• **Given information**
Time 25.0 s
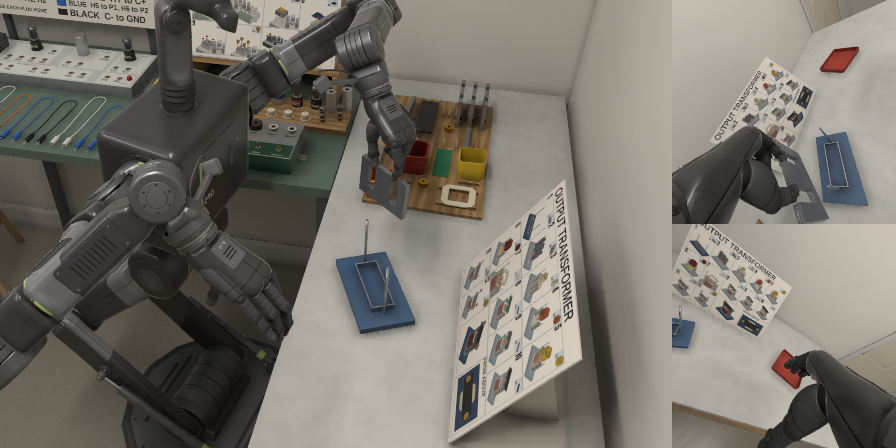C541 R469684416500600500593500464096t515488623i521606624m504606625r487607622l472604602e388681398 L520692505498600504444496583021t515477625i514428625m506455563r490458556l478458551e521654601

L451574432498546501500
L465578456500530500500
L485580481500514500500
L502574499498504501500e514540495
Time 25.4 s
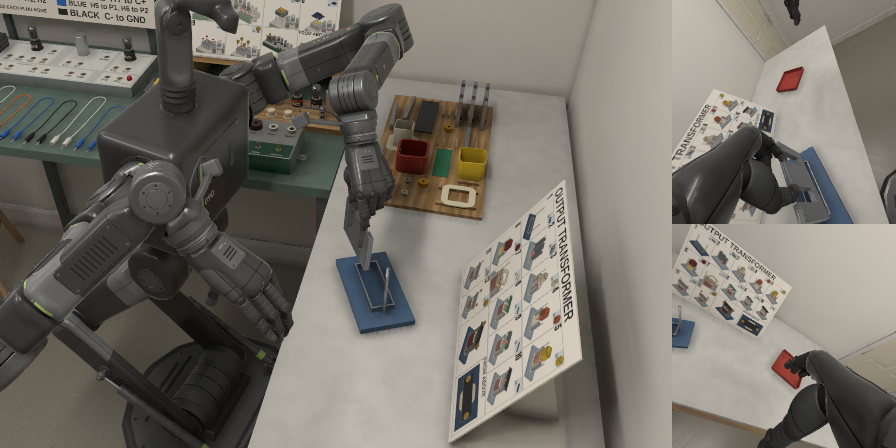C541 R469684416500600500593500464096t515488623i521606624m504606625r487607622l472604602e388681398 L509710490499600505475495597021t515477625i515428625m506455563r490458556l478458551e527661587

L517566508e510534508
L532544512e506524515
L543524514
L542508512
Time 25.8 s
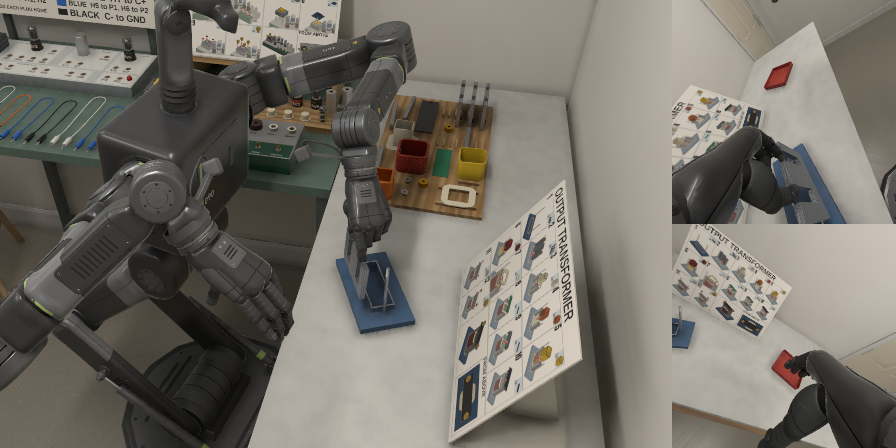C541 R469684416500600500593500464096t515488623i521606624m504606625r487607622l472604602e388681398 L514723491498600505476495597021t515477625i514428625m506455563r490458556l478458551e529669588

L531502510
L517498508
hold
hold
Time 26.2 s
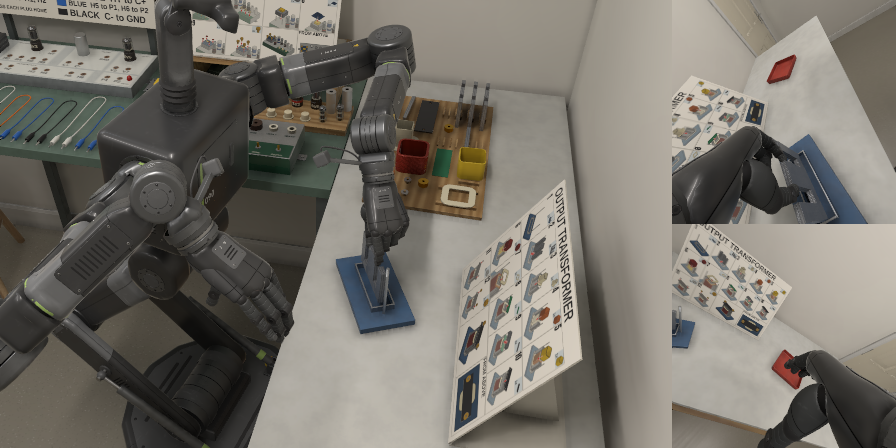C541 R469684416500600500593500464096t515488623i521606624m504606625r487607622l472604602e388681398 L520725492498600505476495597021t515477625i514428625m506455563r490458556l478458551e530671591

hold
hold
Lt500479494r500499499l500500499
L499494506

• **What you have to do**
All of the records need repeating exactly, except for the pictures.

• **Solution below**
Time 25.0 s
C541 R469684416500600500593500464096t515488623i521606624m504606625r487607622l472604602e388681398 L520692505498600504444496583021t515477625i514428625m506455563r490458556l478458551e521654601

L451574432498546501500
L465578456500530500500
L485580481500514500500
L502574499498504501500e514540495
Time 25.4 s
C541 R469684416500600500593500464096t515488623i521606624m504606625r487607622l472604602e388681398 L509710490499600505475495597021t515477625i515428625m506455563r490458556l478458551e527661587

L517566508e510534508
L532544512e506524515
L543524514
L542508512
Time 25.8 s
C541 R469684416500600500593500464096t515488623i521606624m504606625r487607622l472604602e388681398 L514723491498600505476495597021t515477625i514428625m506455563r490458556l478458551e529669588

L531502510
L517498508
hold
hold
Time 26.2 s
C541 R469684416500600500593500464096t515488623i521606624m504606625r487607622l472604602e388681398 L520725492498600505476495597021t515477625i514428625m506455563r490458556l478458551e530671591

hold
hold
Lt500479494r500499499l500500499
L499494506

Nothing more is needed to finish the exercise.